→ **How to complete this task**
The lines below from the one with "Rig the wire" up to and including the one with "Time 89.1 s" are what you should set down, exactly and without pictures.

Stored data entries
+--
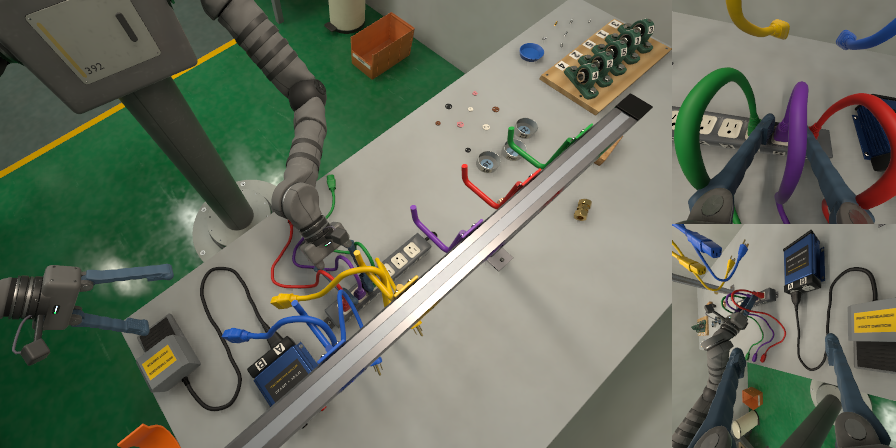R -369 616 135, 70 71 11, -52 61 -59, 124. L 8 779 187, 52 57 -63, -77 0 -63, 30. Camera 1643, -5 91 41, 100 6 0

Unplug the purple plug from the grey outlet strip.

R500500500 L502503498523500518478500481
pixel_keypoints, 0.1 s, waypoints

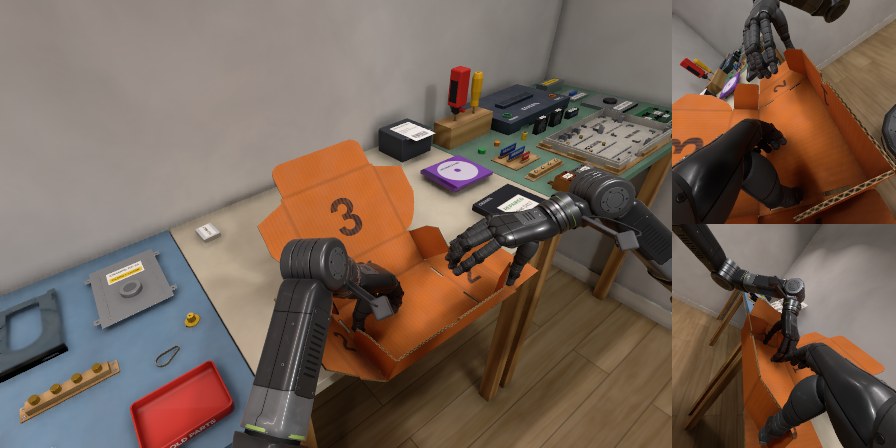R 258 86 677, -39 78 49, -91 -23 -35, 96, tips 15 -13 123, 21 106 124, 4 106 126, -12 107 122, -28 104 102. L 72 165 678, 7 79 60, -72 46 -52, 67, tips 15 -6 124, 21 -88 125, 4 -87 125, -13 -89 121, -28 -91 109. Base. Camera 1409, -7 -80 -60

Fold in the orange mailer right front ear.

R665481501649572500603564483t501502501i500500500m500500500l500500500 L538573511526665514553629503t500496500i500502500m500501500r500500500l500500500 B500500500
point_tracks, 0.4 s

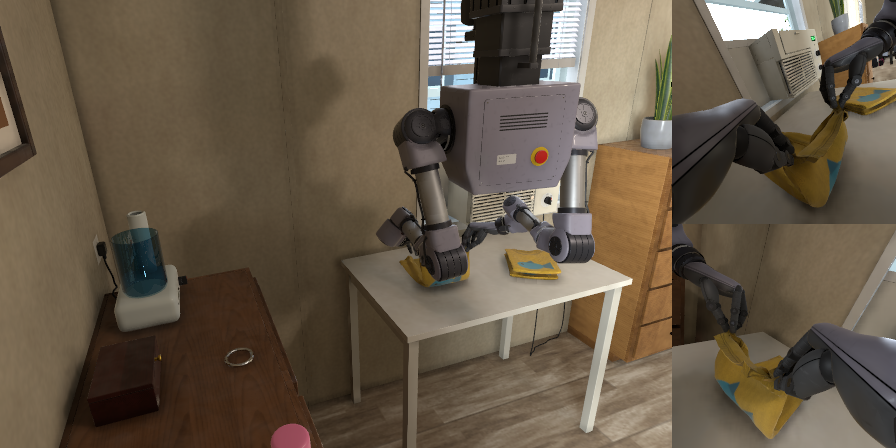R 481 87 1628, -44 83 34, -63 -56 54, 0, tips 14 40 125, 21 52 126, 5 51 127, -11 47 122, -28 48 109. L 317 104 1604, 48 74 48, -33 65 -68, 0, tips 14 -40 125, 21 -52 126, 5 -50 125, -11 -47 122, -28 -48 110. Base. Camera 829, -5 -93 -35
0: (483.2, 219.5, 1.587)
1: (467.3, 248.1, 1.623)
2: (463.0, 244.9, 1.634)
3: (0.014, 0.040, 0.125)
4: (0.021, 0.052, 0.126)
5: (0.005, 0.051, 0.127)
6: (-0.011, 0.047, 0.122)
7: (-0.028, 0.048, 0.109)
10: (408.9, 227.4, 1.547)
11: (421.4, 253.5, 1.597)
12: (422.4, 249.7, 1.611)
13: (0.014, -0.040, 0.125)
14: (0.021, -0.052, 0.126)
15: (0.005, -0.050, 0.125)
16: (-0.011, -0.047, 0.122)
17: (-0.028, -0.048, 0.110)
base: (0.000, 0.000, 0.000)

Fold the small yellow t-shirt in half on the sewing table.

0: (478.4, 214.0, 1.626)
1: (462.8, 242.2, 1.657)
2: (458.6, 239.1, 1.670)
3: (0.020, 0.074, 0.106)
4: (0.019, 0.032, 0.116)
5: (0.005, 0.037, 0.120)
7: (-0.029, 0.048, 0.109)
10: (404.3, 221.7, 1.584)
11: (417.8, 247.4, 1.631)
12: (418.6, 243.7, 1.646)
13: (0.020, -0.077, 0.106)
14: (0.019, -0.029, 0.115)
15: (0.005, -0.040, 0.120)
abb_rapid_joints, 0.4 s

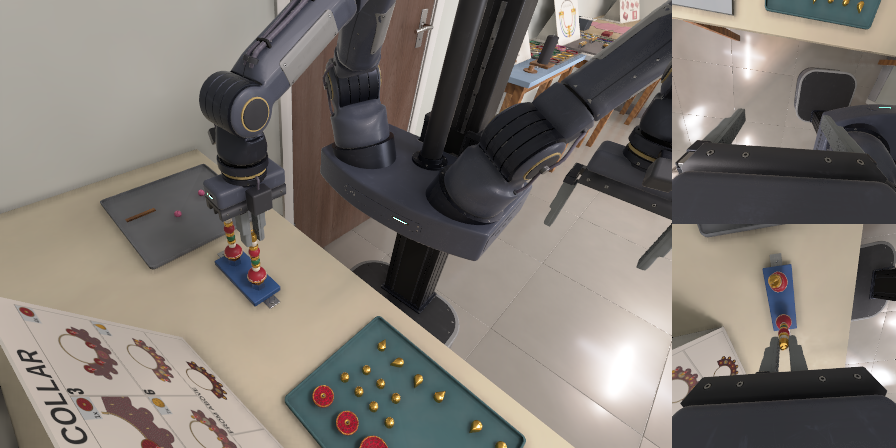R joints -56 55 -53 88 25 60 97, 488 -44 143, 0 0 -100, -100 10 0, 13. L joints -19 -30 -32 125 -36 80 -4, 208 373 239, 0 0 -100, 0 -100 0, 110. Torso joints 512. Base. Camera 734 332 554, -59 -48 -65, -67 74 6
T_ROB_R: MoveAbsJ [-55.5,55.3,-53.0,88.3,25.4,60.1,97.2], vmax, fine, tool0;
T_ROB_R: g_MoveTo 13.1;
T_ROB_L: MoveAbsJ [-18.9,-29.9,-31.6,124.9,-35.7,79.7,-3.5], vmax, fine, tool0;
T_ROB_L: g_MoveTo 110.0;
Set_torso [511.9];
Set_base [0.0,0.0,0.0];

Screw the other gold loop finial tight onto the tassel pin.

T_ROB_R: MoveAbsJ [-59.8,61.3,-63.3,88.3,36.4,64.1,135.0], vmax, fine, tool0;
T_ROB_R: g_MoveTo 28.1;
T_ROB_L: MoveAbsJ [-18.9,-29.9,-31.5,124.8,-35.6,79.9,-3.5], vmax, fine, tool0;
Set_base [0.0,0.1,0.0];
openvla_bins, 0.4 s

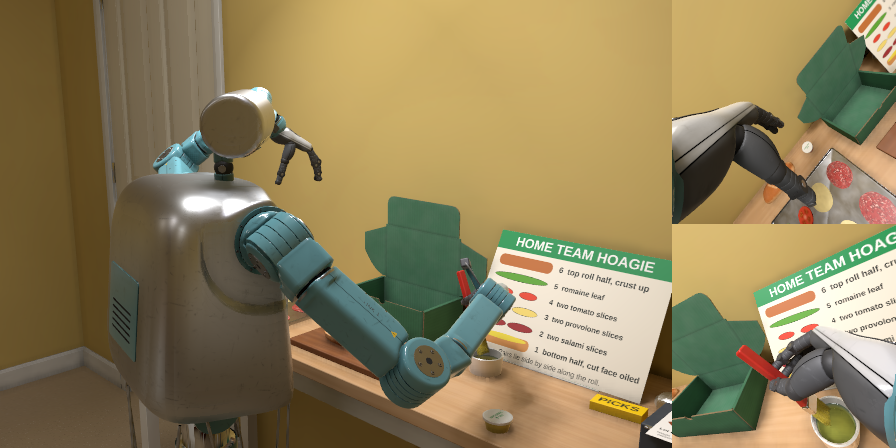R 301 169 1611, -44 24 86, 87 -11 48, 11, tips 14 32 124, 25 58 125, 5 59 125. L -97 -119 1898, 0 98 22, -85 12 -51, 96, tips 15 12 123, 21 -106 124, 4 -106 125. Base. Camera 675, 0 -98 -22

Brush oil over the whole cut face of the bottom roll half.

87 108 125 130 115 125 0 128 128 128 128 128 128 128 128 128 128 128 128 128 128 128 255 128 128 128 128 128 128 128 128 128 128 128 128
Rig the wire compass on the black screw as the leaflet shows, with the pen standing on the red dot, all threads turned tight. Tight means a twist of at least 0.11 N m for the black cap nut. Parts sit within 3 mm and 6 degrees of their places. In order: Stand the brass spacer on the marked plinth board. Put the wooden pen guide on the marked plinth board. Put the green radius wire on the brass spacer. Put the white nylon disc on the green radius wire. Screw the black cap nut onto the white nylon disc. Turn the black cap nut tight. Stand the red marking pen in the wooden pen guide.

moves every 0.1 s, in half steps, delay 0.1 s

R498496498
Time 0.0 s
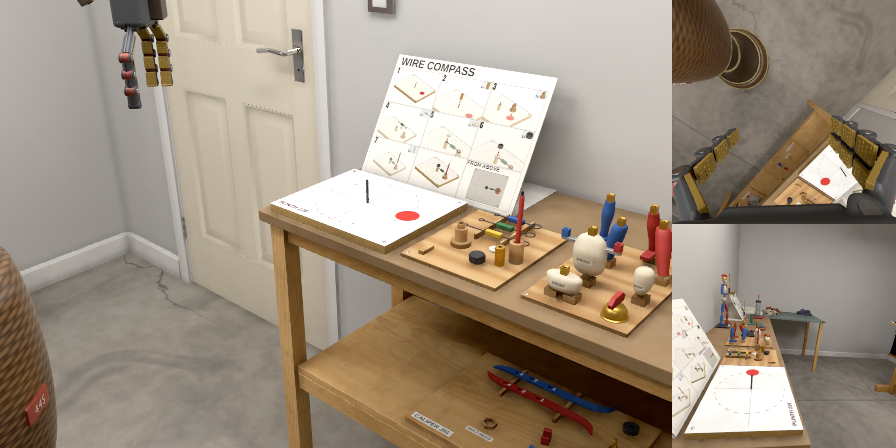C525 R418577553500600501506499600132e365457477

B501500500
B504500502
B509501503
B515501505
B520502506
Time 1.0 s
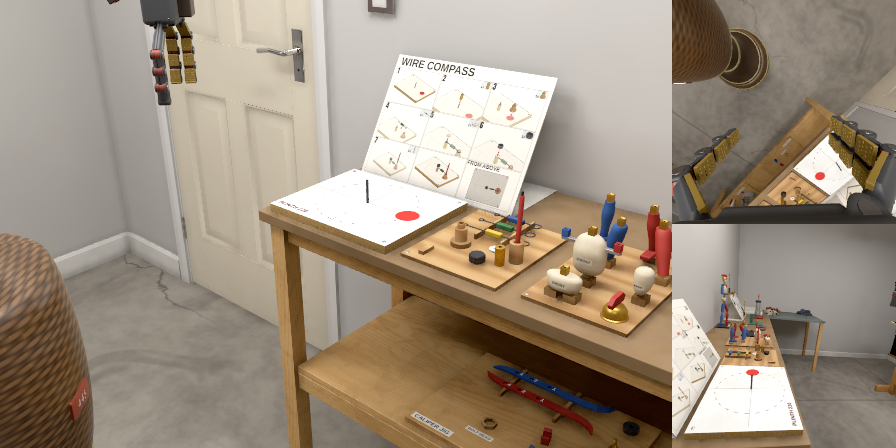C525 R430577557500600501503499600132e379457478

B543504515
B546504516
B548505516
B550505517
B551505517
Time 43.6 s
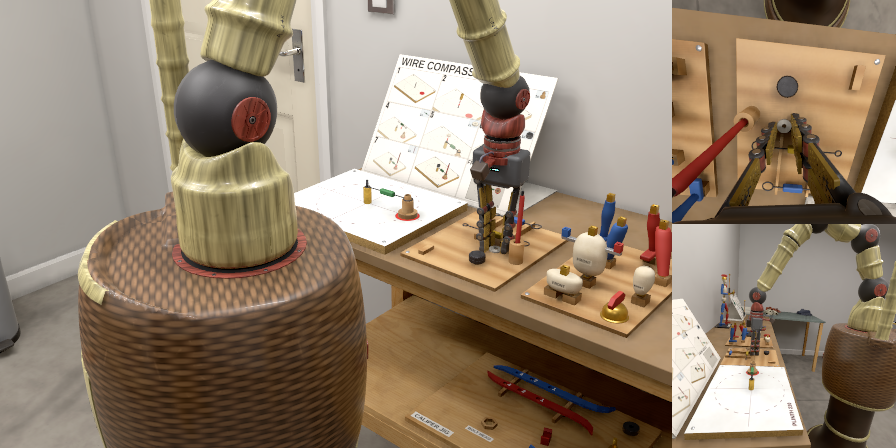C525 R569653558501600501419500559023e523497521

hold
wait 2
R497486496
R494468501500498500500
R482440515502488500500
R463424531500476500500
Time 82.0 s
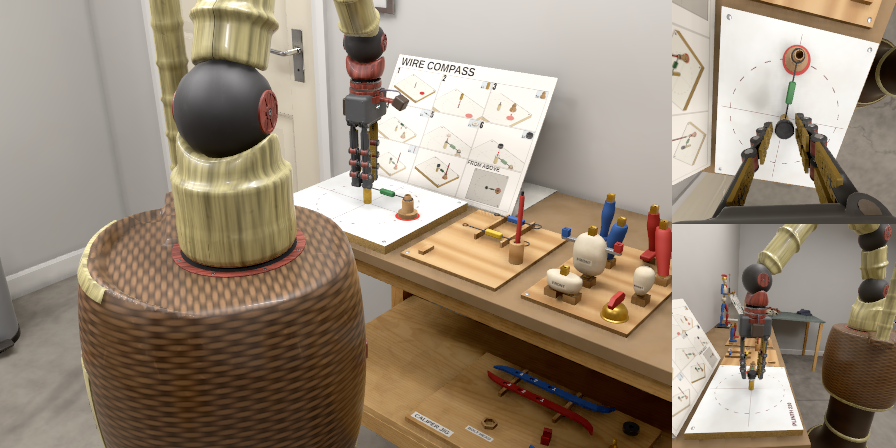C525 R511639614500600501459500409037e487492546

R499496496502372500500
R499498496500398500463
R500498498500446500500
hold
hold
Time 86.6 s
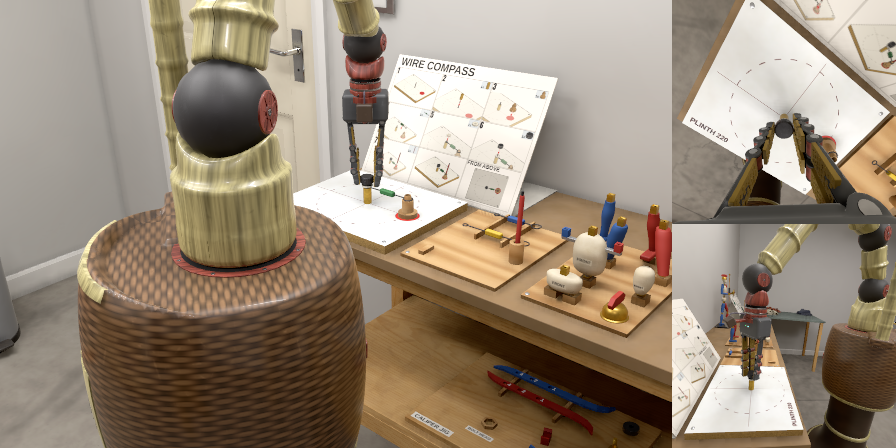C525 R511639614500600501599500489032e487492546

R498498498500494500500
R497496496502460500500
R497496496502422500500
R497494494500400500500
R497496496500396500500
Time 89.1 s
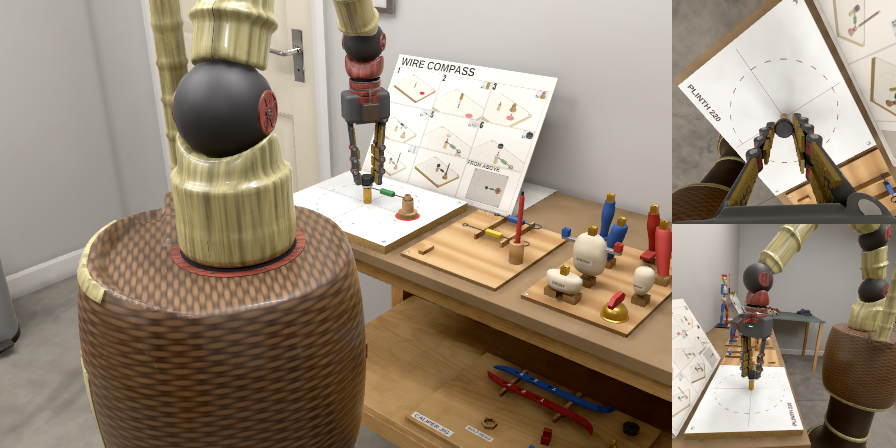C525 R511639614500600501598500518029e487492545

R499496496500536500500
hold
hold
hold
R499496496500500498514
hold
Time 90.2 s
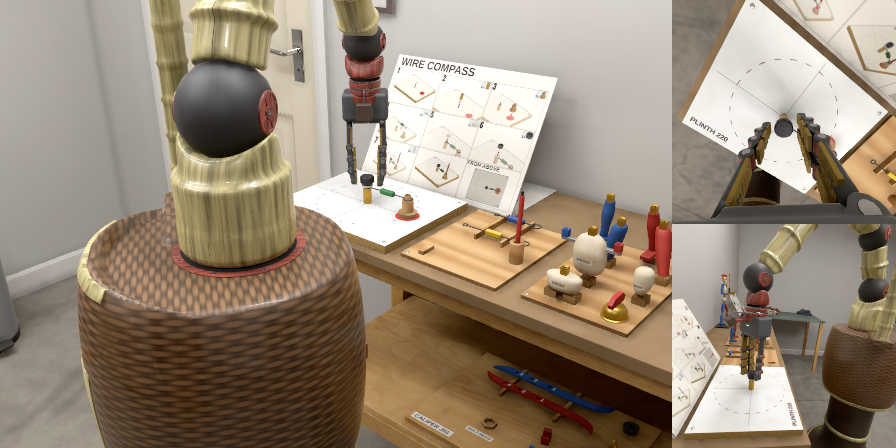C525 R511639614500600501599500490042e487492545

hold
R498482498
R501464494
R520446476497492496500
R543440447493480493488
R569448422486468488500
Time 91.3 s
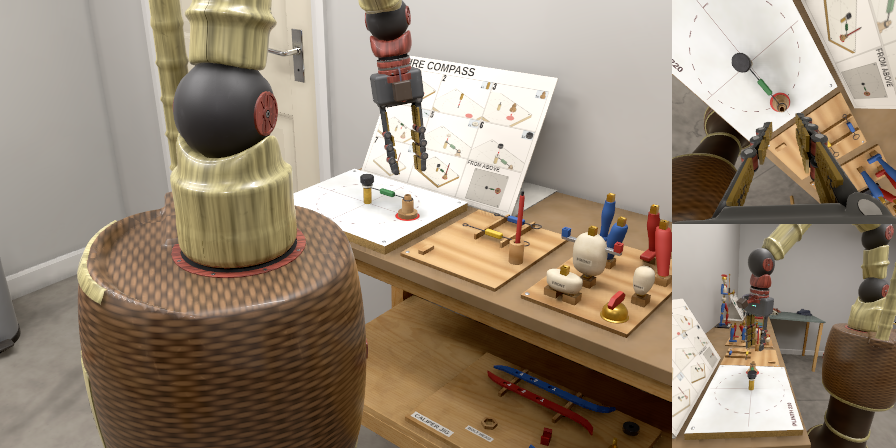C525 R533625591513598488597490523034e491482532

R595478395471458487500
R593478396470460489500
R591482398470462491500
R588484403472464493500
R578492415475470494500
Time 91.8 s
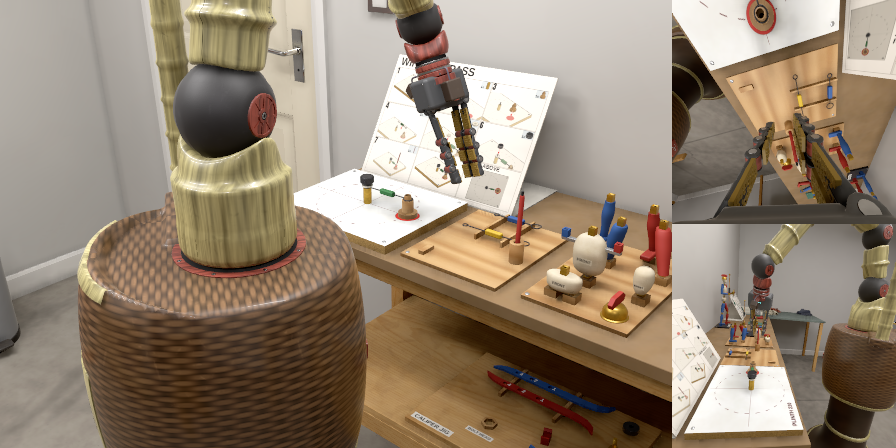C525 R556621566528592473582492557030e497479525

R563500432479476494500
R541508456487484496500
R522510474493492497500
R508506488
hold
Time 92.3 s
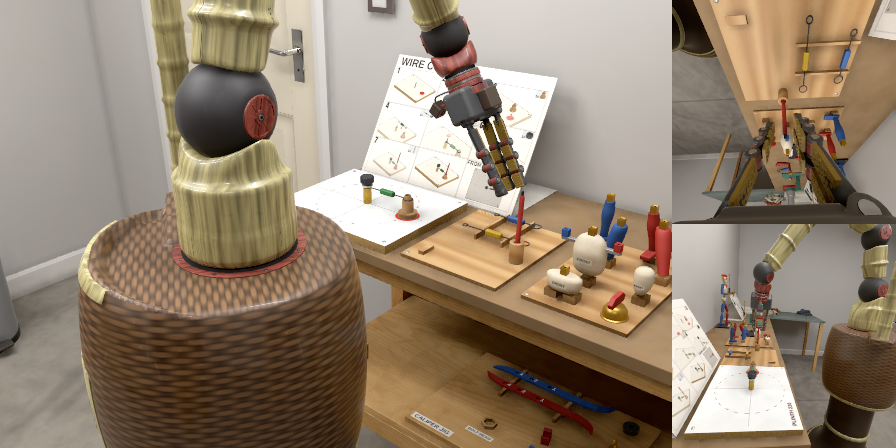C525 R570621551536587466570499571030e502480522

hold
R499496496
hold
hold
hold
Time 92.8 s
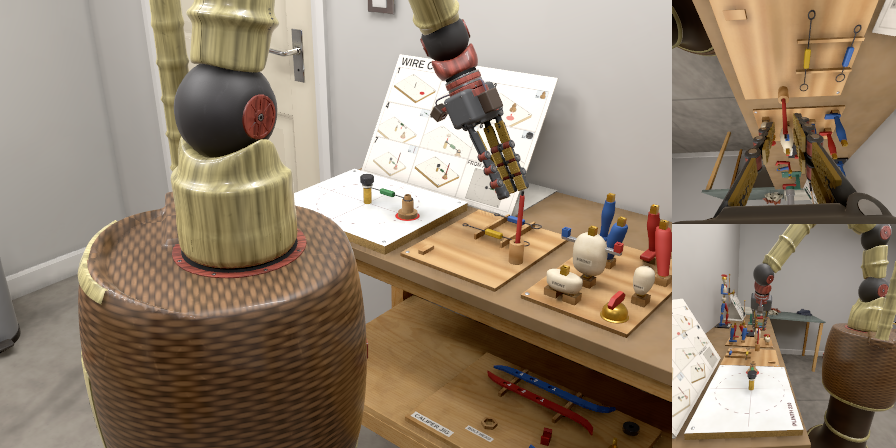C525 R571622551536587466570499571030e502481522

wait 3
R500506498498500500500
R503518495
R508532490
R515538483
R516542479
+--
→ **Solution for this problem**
Rig the wire compass on the black screw as the leaflet shows, with the pen standing on the red dot, all threads turned tight. Tight means a twist of at least 0.11 N m for the black cap nut. Parts sit within 3 mm and 6 degrees of their places. In order: Stand the brass spacer on the marked plinth board. Put the wooden pen guide on the marked plinth board. Put the green radius wire on the brass spacer. Put the white nylon disc on the green radius wire. Screw the black cap nut onto the white nylon disc. Turn the black cap nut tight. Stand the red marking pen in the wooden pen guide.

moves every 0.1 s, in half steps, delay 0.1 s

R498496498
Time 0.0 s
C525 R418577553500600501506499600132e365457477

B501500500
B504500502
B509501503
B515501505
B520502506
Time 1.0 s
C525 R430577557500600501503499600132e379457478

B543504515
B546504516
B548505516
B550505517
B551505517
Time 43.6 s
C525 R569653558501600501419500559023e523497521

hold
wait 2
R497486496
R494468501500498500500
R482440515502488500500
R463424531500476500500
Time 82.0 s
C525 R511639614500600501459500409037e487492546

R499496496502372500500
R499498496500398500463
R500498498500446500500
hold
hold
Time 86.6 s
C525 R511639614500600501599500489032e487492546

R498498498500494500500
R497496496502460500500
R497496496502422500500
R497494494500400500500
R497496496500396500500
Time 89.1 s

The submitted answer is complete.